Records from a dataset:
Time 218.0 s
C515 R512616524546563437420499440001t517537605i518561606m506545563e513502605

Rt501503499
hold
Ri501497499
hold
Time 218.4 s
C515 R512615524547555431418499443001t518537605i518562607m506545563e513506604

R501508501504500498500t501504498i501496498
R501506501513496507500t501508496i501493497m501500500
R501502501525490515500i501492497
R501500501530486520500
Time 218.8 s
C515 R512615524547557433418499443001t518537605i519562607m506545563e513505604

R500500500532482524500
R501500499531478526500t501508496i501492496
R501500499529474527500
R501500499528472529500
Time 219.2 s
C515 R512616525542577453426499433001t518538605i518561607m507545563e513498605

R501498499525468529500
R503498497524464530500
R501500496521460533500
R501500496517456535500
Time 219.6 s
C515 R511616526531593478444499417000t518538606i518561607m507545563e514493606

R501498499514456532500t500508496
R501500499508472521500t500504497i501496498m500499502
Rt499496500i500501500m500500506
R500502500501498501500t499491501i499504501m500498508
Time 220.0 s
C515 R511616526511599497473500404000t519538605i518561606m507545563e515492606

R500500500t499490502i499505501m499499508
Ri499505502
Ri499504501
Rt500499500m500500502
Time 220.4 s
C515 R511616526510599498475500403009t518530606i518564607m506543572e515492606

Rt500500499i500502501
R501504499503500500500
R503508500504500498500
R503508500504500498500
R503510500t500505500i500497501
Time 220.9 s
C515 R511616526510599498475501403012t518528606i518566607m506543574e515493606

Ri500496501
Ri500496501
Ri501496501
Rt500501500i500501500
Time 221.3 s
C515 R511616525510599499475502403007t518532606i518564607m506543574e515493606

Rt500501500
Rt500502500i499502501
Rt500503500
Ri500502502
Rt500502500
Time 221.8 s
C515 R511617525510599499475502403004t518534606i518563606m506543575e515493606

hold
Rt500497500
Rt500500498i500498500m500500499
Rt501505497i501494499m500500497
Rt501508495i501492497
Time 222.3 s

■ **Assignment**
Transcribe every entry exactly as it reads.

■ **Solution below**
Time 218.0 s
C515 R512616524546563437420499440001t517537605i518561606m506545563e513502605

Rt501503499
hold
Ri501497499
hold
Time 218.4 s
C515 R512615524547555431418499443001t518537605i518562607m506545563e513506604

R501508501504500498500t501504498i501496498
R501506501513496507500t501508496i501493497m501500500
R501502501525490515500i501492497
R501500501530486520500
Time 218.8 s
C515 R512615524547557433418499443001t518537605i519562607m506545563e513505604

R500500500532482524500
R501500499531478526500t501508496i501492496
R501500499529474527500
R501500499528472529500
Time 219.2 s
C515 R512616525542577453426499433001t518538605i518561607m507545563e513498605

R501498499525468529500
R503498497524464530500
R501500496521460533500
R501500496517456535500
Time 219.6 s
C515 R511616526531593478444499417000t518538606i518561607m507545563e514493606

R501498499514456532500t500508496
R501500499508472521500t500504497i501496498m500499502
Rt499496500i500501500m500500506
R500502500501498501500t499491501i499504501m500498508
Time 220.0 s
C515 R511616526511599497473500404000t519538605i518561606m507545563e515492606

R500500500t499490502i499505501m499499508
Ri499505502
Ri499504501
Rt500499500m500500502
Time 220.4 s
C515 R511616526510599498475500403009t518530606i518564607m506543572e515492606

Rt500500499i500502501
R501504499503500500500
R503508500504500498500
R503508500504500498500
R503510500t500505500i500497501
Time 220.9 s
C515 R511616526510599498475501403012t518528606i518566607m506543574e515493606

Ri500496501
Ri500496501
Ri501496501
Rt500501500i500501500
Time 221.3 s
C515 R511616525510599499475502403007t518532606i518564607m506543574e515493606

Rt500501500
Rt500502500i499502501
Rt500503500
Ri500502502
Rt500502500
Time 221.8 s
C515 R511617525510599499475502403004t518534606i518563606m506543575e515493606

hold
Rt500497500
Rt500500498i500498500m500500499
Rt501505497i501494499m500500497
Rt501508495i501492497
Time 222.3 s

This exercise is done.